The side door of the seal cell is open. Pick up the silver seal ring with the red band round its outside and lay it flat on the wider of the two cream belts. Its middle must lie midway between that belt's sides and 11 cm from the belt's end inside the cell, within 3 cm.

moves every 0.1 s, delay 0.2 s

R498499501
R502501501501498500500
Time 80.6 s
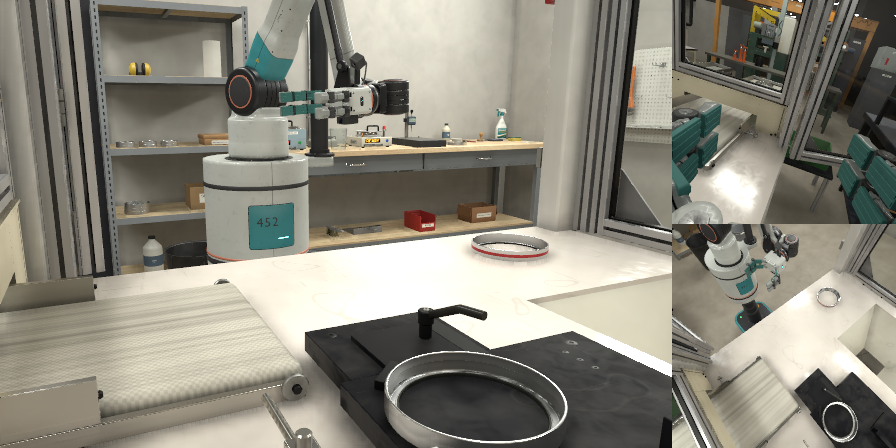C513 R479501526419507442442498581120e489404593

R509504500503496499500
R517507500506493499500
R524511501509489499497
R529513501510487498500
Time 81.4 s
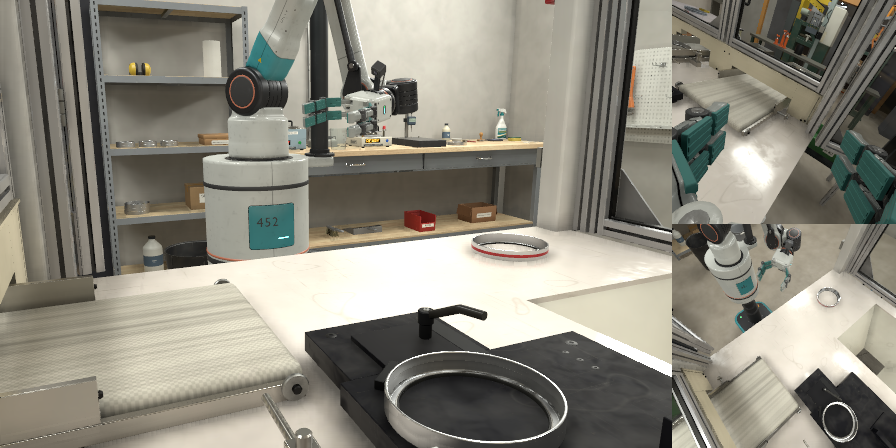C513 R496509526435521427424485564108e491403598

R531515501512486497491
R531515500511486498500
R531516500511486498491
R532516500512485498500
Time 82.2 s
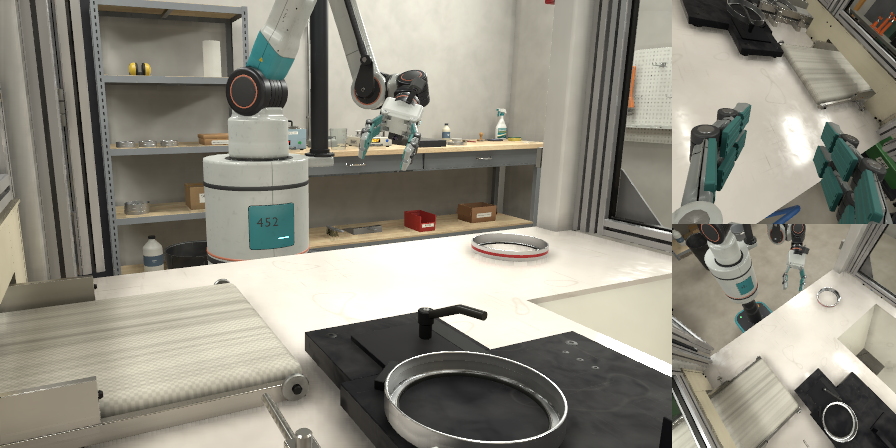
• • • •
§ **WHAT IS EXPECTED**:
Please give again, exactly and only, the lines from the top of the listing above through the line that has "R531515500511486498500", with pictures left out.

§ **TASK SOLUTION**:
The side door of the seal cell is open. Pick up the silver seal ring with the red band round its outside and lay it flat on the wider of the two cream belts. Its middle must lie midway between that belt's sides and 11 cm from the belt's end inside the cell, within 3 cm.

moves every 0.1 s, delay 0.2 s

R498499501
R502501501501498500500
Time 80.6 s
C513 R479501526419507442442498581120e489404593

R509504500503496499500
R517507500506493499500
R524511501509489499497
R529513501510487498500
Time 81.4 s
C513 R496509526435521427424485564108e491403598

R531515501512486497491
R531515500511486498500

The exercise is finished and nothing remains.